When checking complex relationships between master data whose interaction is not directly apparent, the use of simulation systems is also recommended. In such systems, the interaction of various scheduling parameters can be simulated on the basis of historical data. In this way, the effects of different parameter settings on the value stream behavior can be revealed and the parameter settings can be improved as a result. Within the framework of such simulations, it is also possible to check what results other master data would have led to, e.g. with regard to inventories, delivery readiness, number of orders or number of production orders. In addition, it is possible to quickly and efficiently show what the changeover from fixed parameter values (such as: “100 pieces”) to dynamic values (such as: “stock up for one month’s demand, but round off to 10 pieces”) would mean, without having to intervene in the operative ERP environment and humbly wait for the practical results or the resulting damage. Simulation can be used to quickly and cost-effectively gain fundamental insights into interrelationships between different master data fields that lead to serious economic improvements, such as inventory reductions often exceeding 20%. With this approach, the management of master data is solved in a low-effort, consistent, sustainable and yet adaptive manner. If the simulations are also carried out regularly – monthly, for example – the risk of master data management being lost in the day-to-day business is also significantly reduced. However, a well-trained user should take over the maintenance of the rules and simulations, which is why companies should not only purchase tools but also train their users.

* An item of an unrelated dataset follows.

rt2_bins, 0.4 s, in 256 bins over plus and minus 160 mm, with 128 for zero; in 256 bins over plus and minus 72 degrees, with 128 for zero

What can be done when rulebooks or simulation are not options?
Even in cases where automated solution approaches such as rule sets or simulations are not possible or not economical, it is possible to improve the quality and consistency of the master data by simple means. Many companies calculate intelligent key figures, such as the range of the smallest possible lot size, which indicate economic inconsistencies in the master data. If, for example, the smallest quantity that you can order according to your master data settings would last for more than 2 years, the question quickly arises whether this lot size still makes economic sense.
Another pragmatic step is to regularly send your “suppliers” an overview of the master data in your system for review. The term supplier in this context can of course mean both an internal supplier (such as the production department) and an external supplier. Many suppliers also have a strong interest in ensuring that their customers have realistic delivery times interfaced in their ERP systems and order in meaningful quantities – such as full pallets or pallet layers. Even in retail environments, with typically many suppliers and a constantly changing product offering, regular master data checks are essential. There, too, companies should think about how regular checks can be implemented with little effort and how adjustments can be processed quickly and efficiently. If you are a supplier yourself, it would also make sense to proactively communicate master data changes to your customers and send out regular master data overviews for review.